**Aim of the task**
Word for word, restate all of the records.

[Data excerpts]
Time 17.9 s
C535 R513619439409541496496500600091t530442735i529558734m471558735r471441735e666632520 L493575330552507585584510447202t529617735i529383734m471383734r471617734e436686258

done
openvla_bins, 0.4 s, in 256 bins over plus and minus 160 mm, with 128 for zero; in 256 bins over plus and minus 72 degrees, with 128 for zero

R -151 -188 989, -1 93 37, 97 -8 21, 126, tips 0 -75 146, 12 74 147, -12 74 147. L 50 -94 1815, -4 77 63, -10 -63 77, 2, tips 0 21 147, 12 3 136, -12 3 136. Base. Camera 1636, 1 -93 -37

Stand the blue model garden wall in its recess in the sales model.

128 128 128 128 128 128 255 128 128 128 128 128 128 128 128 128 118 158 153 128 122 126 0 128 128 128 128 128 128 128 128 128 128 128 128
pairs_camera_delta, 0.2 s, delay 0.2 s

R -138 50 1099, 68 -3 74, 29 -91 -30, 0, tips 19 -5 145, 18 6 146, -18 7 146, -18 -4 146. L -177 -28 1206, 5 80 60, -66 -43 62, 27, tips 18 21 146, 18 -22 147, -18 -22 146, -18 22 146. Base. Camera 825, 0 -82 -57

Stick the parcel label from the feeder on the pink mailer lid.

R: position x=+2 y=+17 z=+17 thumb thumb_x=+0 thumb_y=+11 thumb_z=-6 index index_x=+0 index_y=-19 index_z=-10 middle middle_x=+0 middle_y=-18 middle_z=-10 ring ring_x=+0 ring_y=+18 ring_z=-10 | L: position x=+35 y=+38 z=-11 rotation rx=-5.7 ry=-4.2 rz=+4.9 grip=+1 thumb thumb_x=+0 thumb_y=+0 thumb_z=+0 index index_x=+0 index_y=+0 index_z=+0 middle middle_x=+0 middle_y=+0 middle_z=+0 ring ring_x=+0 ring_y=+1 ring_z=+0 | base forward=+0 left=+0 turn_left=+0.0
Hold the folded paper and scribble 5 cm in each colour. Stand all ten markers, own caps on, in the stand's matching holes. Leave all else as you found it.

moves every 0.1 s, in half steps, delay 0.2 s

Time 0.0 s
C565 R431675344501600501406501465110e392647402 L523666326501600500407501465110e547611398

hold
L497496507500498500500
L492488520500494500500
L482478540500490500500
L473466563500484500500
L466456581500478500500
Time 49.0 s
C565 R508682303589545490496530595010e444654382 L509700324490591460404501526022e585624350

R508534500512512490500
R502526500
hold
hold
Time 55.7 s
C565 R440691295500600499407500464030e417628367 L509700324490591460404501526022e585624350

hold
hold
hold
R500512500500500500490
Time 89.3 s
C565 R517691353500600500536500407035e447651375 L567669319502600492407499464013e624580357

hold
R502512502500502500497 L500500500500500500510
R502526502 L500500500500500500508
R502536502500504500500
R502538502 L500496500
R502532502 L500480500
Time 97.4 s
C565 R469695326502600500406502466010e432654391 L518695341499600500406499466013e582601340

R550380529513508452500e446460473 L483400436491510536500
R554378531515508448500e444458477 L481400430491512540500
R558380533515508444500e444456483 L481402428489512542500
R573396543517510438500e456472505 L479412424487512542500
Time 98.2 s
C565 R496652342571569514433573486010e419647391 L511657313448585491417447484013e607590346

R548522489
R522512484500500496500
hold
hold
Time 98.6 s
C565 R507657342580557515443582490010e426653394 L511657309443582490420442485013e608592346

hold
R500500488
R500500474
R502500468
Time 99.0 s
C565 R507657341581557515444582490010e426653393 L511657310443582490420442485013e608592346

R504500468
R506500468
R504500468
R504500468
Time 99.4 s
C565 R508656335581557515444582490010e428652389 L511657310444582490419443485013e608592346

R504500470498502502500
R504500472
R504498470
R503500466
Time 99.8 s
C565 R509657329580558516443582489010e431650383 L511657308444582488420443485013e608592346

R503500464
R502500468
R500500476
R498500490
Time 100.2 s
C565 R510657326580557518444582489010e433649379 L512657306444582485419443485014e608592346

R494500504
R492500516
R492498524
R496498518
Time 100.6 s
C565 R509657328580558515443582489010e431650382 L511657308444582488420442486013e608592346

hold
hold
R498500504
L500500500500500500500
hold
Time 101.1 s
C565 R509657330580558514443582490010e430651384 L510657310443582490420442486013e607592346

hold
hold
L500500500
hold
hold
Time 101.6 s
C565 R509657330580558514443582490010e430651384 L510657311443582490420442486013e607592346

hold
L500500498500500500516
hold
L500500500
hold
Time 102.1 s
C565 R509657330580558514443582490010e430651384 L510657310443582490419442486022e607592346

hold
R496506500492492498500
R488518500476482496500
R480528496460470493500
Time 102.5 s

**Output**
Time 17.9 s
C535 R513619439409541496496500600091t530442735i529558734m471558735r471441735e666632520 L493575330552507585584510447202t529617735i529383734m471383734r471617734e436686258

done
openvla_bins, 0.4 s, in 256 bins over plus and minus 160 mm, with 128 for zero; in 256 bins over plus and minus 72 degrees, with 128 for zero

R -151 -188 989, -1 93 37, 97 -8 21, 126, tips 0 -75 146, 12 74 147, -12 74 147. L 50 -94 1815, -4 77 63, -10 -63 77, 2, tips 0 21 147, 12 3 136, -12 3 136. Base. Camera 1636, 1 -93 -37

Stand the blue model garden wall in its recess in the sales model.

128 128 128 128 128 128 255 128 128 128 128 128 128 128 128 128 118 158 153 128 122 126 0 128 128 128 128 128 128 128 128 128 128 128 128
pairs_camera_delta, 0.2 s, delay 0.2 s

R -138 50 1099, 68 -3 74, 29 -91 -30, 0, tips 19 -5 145, 18 6 146, -18 7 146, -18 -4 146. L -177 -28 1206, 5 80 60, -66 -43 62, 27, tips 18 21 146, 18 -22 147, -18 -22 146, -18 22 146. Base. Camera 825, 0 -82 -57

Stick the parcel label from the feeder on the pink mailer lid.

R: position x=+2 y=+17 z=+17 thumb thumb_x=+0 thumb_y=+11 thumb_z=-6 index index_x=+0 index_y=-19 index_z=-10 middle middle_x=+0 middle_y=-18 middle_z=-10 ring ring_x=+0 ring_y=+18 ring_z=-10 | L: position x=+35 y=+38 z=-11 rotation rx=-5.7 ry=-4.2 rz=+4.9 grip=+1 thumb thumb_x=+0 thumb_y=+0 thumb_z=+0 index index_x=+0 index_y=+0 index_z=+0 middle middle_x=+0 middle_y=+0 middle_z=+0 ring ring_x=+0 ring_y=+1 ring_z=+0 | base forward=+0 left=+0 turn_left=+0.0
Hold the folded paper and scribble 5 cm in each colour. Stand all ten markers, own caps on, in the stand's matching holes. Leave all else as you found it.

moves every 0.1 s, in half steps, delay 0.2 s

Time 0.0 s
C565 R431675344501600501406501465110e392647402 L523666326501600500407501465110e547611398

hold
L497496507500498500500
L492488520500494500500
L482478540500490500500
L473466563500484500500
L466456581500478500500
Time 49.0 s
C565 R508682303589545490496530595010e444654382 L509700324490591460404501526022e585624350

R508534500512512490500
R502526500
hold
hold
Time 55.7 s
C565 R440691295500600499407500464030e417628367 L509700324490591460404501526022e585624350

hold
hold
hold
R500512500500500500490
Time 89.3 s
C565 R517691353500600500536500407035e447651375 L567669319502600492407499464013e624580357

hold
R502512502500502500497 L500500500500500500510
R502526502 L500500500500500500508
R502536502500504500500
R502538502 L500496500
R502532502 L500480500
Time 97.4 s
C565 R469695326502600500406502466010e432654391 L518695341499600500406499466013e582601340

R550380529513508452500e446460473 L483400436491510536500
R554378531515508448500e444458477 L481400430491512540500
R558380533515508444500e444456483 L481402428489512542500
R573396543517510438500e456472505 L479412424487512542500
Time 98.2 s
C565 R496652342571569514433573486010e419647391 L511657313448585491417447484013e607590346

R548522489
R522512484500500496500
hold
hold
Time 98.6 s
C565 R507657342580557515443582490010e426653394 L511657309443582490420442485013e608592346

hold
R500500488
R500500474
R502500468
Time 99.0 s
C565 R507657341581557515444582490010e426653393 L511657310443582490420442485013e608592346

R504500468
R506500468
R504500468
R504500468
Time 99.4 s
C565 R508656335581557515444582490010e428652389 L511657310444582490419443485013e608592346

R504500470498502502500
R504500472
R504498470
R503500466
Time 99.8 s
C565 R509657329580558516443582489010e431650383 L511657308444582488420443485013e608592346

R503500464
R502500468
R500500476
R498500490
Time 100.2 s
C565 R510657326580557518444582489010e433649379 L512657306444582485419443485014e608592346

R494500504
R492500516
R492498524
R496498518
Time 100.6 s
C565 R509657328580558515443582489010e431650382 L511657308444582488420442486013e608592346

hold
hold
R498500504
L500500500500500500500
hold
Time 101.1 s
C565 R509657330580558514443582490010e430651384 L510657310443582490420442486013e607592346

hold
hold
L500500500
hold
hold
Time 101.6 s
C565 R509657330580558514443582490010e430651384 L510657311443582490420442486013e607592346

hold
L500500498500500500516
hold
L500500500
hold
Time 102.1 s
C565 R509657330580558514443582490010e430651384 L510657310443582490419442486022e607592346

hold
R496506500492492498500
R488518500476482496500
R480528496460470493500
Time 102.5 s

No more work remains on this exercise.